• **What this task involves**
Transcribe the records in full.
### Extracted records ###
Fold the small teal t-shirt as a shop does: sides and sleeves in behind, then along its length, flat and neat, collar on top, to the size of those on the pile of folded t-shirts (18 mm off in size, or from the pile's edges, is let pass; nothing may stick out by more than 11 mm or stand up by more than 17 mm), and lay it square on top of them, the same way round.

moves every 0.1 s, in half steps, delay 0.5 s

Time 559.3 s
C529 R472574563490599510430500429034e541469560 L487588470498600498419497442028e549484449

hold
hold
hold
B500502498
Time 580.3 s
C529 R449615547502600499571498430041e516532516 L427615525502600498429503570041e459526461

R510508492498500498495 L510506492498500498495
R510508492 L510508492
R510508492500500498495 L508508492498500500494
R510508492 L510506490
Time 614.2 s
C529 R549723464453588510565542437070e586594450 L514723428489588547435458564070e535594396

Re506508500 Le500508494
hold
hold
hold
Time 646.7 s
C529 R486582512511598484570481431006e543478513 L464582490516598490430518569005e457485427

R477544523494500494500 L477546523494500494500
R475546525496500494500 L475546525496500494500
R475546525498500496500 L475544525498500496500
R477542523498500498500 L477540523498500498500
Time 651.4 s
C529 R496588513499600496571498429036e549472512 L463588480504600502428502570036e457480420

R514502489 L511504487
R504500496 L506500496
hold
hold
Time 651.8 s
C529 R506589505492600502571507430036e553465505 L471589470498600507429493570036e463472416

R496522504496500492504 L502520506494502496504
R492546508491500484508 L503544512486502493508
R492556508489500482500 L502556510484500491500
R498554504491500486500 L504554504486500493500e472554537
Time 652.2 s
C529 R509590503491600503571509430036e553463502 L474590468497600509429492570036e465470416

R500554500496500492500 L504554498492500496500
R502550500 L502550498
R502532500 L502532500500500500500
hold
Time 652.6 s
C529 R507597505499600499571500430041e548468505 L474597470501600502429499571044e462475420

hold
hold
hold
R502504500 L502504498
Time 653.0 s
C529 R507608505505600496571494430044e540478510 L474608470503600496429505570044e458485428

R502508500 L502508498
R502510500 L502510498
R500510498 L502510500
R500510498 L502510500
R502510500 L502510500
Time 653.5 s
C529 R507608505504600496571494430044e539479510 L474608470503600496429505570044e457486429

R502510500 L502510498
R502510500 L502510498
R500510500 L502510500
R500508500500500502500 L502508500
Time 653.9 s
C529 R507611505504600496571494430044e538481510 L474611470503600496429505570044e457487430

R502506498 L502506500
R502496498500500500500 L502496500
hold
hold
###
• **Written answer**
Fold the small teal t-shirt as a shop does: sides and sleeves in behind, then along its length, flat and neat, collar on top, to the size of those on the pile of folded t-shirts (18 mm off in size, or from the pile's edges, is let pass; nothing may stick out by more than 11 mm or stand up by more than 17 mm), and lay it square on top of them, the same way round.

moves every 0.1 s, in half steps, delay 0.5 s

Time 559.3 s
C529 R472574563490599510430500429034e541469560 L487588470498600498419497442028e549484449

hold
hold
hold
B500502498
Time 580.3 s
C529 R449615547502600499571498430041e516532516 L427615525502600498429503570041e459526461

R510508492498500498495 L510506492498500498495
R510508492 L510508492
R510508492500500498495 L508508492498500500494
R510508492 L510506490
Time 614.2 s
C529 R549723464453588510565542437070e586594450 L514723428489588547435458564070e535594396

Re506508500 Le500508494
hold
hold
hold
Time 646.7 s
C529 R486582512511598484570481431006e543478513 L464582490516598490430518569005e457485427

R477544523494500494500 L477546523494500494500
R475546525496500494500 L475546525496500494500
R475546525498500496500 L475544525498500496500
R477542523498500498500 L477540523498500498500
Time 651.4 s
C529 R496588513499600496571498429036e549472512 L463588480504600502428502570036e457480420

R514502489 L511504487
R504500496 L506500496
hold
hold
Time 651.8 s
C529 R506589505492600502571507430036e553465505 L471589470498600507429493570036e463472416

R496522504496500492504 L502520506494502496504
R492546508491500484508 L503544512486502493508
R492556508489500482500 L502556510484500491500
R498554504491500486500 L504554504486500493500e472554537
Time 652.2 s
C529 R509590503491600503571509430036e553463502 L474590468497600509429492570036e465470416

R500554500496500492500 L504554498492500496500
R502550500 L502550498
R502532500 L502532500500500500500
hold
Time 652.6 s
C529 R507597505499600499571500430041e548468505 L474597470501600502429499571044e462475420

hold
hold
hold
R502504500 L502504498
Time 653.0 s
C529 R507608505505600496571494430044e540478510 L474608470503600496429505570044e458485428

R502508500 L502508498
R502510500 L502510498
R500510498 L502510500
R500510498 L502510500
R502510500 L502510500
Time 653.5 s
C529 R507608505504600496571494430044e539479510 L474608470503600496429505570044e457486429

R502510500 L502510498
R502510500 L502510498
R500510500 L502510500
R500508500500500502500 L502508500
Time 653.9 s
C529 R507611505504600496571494430044e538481510 L474611470503600496429505570044e457487430

R502506498 L502506500
R502496498500500500500 L502496500
hold
hold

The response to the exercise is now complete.